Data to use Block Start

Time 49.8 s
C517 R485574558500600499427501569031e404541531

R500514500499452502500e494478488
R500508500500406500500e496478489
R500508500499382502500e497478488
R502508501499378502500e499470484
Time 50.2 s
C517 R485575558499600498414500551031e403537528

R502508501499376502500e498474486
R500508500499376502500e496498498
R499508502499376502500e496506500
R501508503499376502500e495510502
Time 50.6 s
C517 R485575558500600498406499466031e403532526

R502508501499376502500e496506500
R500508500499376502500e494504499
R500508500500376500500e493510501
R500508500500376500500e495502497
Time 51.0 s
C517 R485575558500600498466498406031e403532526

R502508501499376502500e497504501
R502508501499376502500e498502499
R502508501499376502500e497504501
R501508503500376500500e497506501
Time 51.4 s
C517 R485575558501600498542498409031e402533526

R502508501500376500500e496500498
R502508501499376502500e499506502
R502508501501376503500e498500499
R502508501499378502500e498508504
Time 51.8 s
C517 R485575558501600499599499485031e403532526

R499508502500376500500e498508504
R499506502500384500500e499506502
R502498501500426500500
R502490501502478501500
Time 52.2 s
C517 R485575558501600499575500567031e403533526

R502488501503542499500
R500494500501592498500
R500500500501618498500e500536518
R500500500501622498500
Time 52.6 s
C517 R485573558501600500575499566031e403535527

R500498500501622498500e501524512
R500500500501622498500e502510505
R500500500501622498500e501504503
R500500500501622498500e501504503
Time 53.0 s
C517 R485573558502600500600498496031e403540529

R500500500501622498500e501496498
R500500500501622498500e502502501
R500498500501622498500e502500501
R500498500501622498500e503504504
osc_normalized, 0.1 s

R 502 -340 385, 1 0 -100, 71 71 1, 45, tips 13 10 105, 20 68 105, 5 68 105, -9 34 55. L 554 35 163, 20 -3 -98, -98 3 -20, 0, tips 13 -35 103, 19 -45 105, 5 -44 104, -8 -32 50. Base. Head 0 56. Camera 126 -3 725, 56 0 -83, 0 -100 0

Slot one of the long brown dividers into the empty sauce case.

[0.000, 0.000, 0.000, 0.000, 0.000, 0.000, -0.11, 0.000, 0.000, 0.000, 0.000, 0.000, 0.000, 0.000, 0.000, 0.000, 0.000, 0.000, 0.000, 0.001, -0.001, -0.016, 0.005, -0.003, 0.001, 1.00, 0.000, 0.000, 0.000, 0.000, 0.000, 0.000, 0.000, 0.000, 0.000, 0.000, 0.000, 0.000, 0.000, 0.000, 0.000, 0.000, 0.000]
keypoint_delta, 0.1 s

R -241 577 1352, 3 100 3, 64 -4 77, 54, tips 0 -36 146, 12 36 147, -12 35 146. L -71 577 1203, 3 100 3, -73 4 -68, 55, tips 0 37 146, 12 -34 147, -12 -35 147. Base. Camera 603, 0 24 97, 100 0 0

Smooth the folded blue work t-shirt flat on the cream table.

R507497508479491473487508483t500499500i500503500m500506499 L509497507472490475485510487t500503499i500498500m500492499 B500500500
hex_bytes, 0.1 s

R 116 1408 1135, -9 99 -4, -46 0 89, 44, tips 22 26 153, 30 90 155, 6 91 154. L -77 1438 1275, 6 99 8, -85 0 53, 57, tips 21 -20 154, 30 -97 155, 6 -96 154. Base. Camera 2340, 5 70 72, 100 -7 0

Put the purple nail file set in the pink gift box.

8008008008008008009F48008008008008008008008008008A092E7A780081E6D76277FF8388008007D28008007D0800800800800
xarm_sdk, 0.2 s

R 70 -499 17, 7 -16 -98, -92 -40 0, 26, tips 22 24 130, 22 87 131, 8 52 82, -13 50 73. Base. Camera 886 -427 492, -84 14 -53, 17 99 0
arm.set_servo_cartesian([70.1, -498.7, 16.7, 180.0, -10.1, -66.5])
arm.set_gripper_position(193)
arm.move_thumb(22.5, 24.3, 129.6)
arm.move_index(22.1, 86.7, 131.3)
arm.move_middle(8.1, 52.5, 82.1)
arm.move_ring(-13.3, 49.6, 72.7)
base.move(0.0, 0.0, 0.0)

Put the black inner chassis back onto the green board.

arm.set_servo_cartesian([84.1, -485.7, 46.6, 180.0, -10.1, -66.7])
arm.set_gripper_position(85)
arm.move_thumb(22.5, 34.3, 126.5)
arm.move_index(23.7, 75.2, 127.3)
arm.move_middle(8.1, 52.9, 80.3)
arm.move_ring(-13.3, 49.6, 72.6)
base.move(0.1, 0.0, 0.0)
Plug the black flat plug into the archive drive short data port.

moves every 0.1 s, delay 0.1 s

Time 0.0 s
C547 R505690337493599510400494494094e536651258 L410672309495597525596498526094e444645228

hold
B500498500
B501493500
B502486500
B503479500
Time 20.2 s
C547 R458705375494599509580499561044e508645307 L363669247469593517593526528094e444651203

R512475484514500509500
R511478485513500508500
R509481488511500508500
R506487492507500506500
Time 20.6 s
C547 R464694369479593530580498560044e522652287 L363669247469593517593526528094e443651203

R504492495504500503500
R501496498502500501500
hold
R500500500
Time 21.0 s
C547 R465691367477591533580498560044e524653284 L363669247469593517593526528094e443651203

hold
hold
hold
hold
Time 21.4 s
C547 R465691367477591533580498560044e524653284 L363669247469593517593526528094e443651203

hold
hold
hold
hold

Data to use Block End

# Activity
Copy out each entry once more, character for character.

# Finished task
Time 49.8 s
C517 R485574558500600499427501569031e404541531

R500514500499452502500e494478488
R500508500500406500500e496478489
R500508500499382502500e497478488
R502508501499378502500e499470484
Time 50.2 s
C517 R485575558499600498414500551031e403537528

R502508501499376502500e498474486
R500508500499376502500e496498498
R499508502499376502500e496506500
R501508503499376502500e495510502
Time 50.6 s
C517 R485575558500600498406499466031e403532526

R502508501499376502500e496506500
R500508500499376502500e494504499
R500508500500376500500e493510501
R500508500500376500500e495502497
Time 51.0 s
C517 R485575558500600498466498406031e403532526

R502508501499376502500e497504501
R502508501499376502500e498502499
R502508501499376502500e497504501
R501508503500376500500e497506501
Time 51.4 s
C517 R485575558501600498542498409031e402533526

R502508501500376500500e496500498
R502508501499376502500e499506502
R502508501501376503500e498500499
R502508501499378502500e498508504
Time 51.8 s
C517 R485575558501600499599499485031e403532526

R499508502500376500500e498508504
R499506502500384500500e499506502
R502498501500426500500
R502490501502478501500
Time 52.2 s
C517 R485575558501600499575500567031e403533526

R502488501503542499500
R500494500501592498500
R500500500501618498500e500536518
R500500500501622498500
Time 52.6 s
C517 R485573558501600500575499566031e403535527

R500498500501622498500e501524512
R500500500501622498500e502510505
R500500500501622498500e501504503
R500500500501622498500e501504503
Time 53.0 s
C517 R485573558502600500600498496031e403540529

R500500500501622498500e501496498
R500500500501622498500e502502501
R500498500501622498500e502500501
R500498500501622498500e503504504
osc_normalized, 0.1 s

R 502 -340 385, 1 0 -100, 71 71 1, 45, tips 13 10 105, 20 68 105, 5 68 105, -9 34 55. L 554 35 163, 20 -3 -98, -98 3 -20, 0, tips 13 -35 103, 19 -45 105, 5 -44 104, -8 -32 50. Base. Head 0 56. Camera 126 -3 725, 56 0 -83, 0 -100 0

Slot one of the long brown dividers into the empty sauce case.

[0.000, 0.000, 0.000, 0.000, 0.000, 0.000, -0.11, 0.000, 0.000, 0.000, 0.000, 0.000, 0.000, 0.000, 0.000, 0.000, 0.000, 0.000, 0.000, 0.001, -0.001, -0.016, 0.005, -0.003, 0.001, 1.00, 0.000, 0.000, 0.000, 0.000, 0.000, 0.000, 0.000, 0.000, 0.000, 0.000, 0.000, 0.000, 0.000, 0.000, 0.000, 0.000, 0.000]
keypoint_delta, 0.1 s

R -241 577 1352, 3 100 3, 64 -4 77, 54, tips 0 -36 146, 12 36 147, -12 35 146. L -71 577 1203, 3 100 3, -73 4 -68, 55, tips 0 37 146, 12 -34 147, -12 -35 147. Base. Camera 603, 0 24 97, 100 0 0

Smooth the folded blue work t-shirt flat on the cream table.

R507497508479491473487508483t500499500i500503500m500506499 L509497507472490475485510487t500503499i500498500m500492499 B500500500
hex_bytes, 0.1 s

R 116 1408 1135, -9 99 -4, -46 0 89, 44, tips 22 26 153, 30 90 155, 6 91 154. L -77 1438 1275, 6 99 8, -85 0 53, 57, tips 21 -20 154, 30 -97 155, 6 -96 154. Base. Camera 2340, 5 70 72, 100 -7 0

Put the purple nail file set in the pink gift box.

8008008008008008009F48008008008008008008008008008A092E7A780081E6D76277FF8388008007D28008007D0800800800800
xarm_sdk, 0.2 s

R 70 -499 17, 7 -16 -98, -92 -40 0, 26, tips 22 24 130, 22 87 131, 8 52 82, -13 50 73. Base. Camera 886 -427 492, -84 14 -53, 17 99 0
arm.set_servo_cartesian([70.1, -498.7, 16.7, 180.0, -10.1, -66.5])
arm.set_gripper_position(193)
arm.move_thumb(22.5, 24.3, 129.6)
arm.move_index(22.1, 86.7, 131.3)
arm.move_middle(8.1, 52.5, 82.1)
arm.move_ring(-13.3, 49.6, 72.7)
base.move(0.0, 0.0, 0.0)

Put the black inner chassis back onto the green board.

arm.set_servo_cartesian([84.1, -485.7, 46.6, 180.0, -10.1, -66.7])
arm.set_gripper_position(85)
arm.move_thumb(22.5, 34.3, 126.5)
arm.move_index(23.7, 75.2, 127.3)
arm.move_middle(8.1, 52.9, 80.3)
arm.move_ring(-13.3, 49.6, 72.6)
base.move(0.1, 0.0, 0.0)
Plug the black flat plug into the archive drive short data port.

moves every 0.1 s, delay 0.1 s

Time 0.0 s
C547 R505690337493599510400494494094e536651258 L410672309495597525596498526094e444645228

hold
B500498500
B501493500
B502486500
B503479500
Time 20.2 s
C547 R458705375494599509580499561044e508645307 L363669247469593517593526528094e444651203

R512475484514500509500
R511478485513500508500
R509481488511500508500
R506487492507500506500
Time 20.6 s
C547 R464694369479593530580498560044e522652287 L363669247469593517593526528094e443651203

R504492495504500503500
R501496498502500501500
hold
R500500500
Time 21.0 s
C547 R465691367477591533580498560044e524653284 L363669247469593517593526528094e443651203

hold
hold
hold
hold
Time 21.4 s
C547 R465691367477591533580498560044e524653284 L363669247469593517593526528094e443651203

hold
hold
hold
hold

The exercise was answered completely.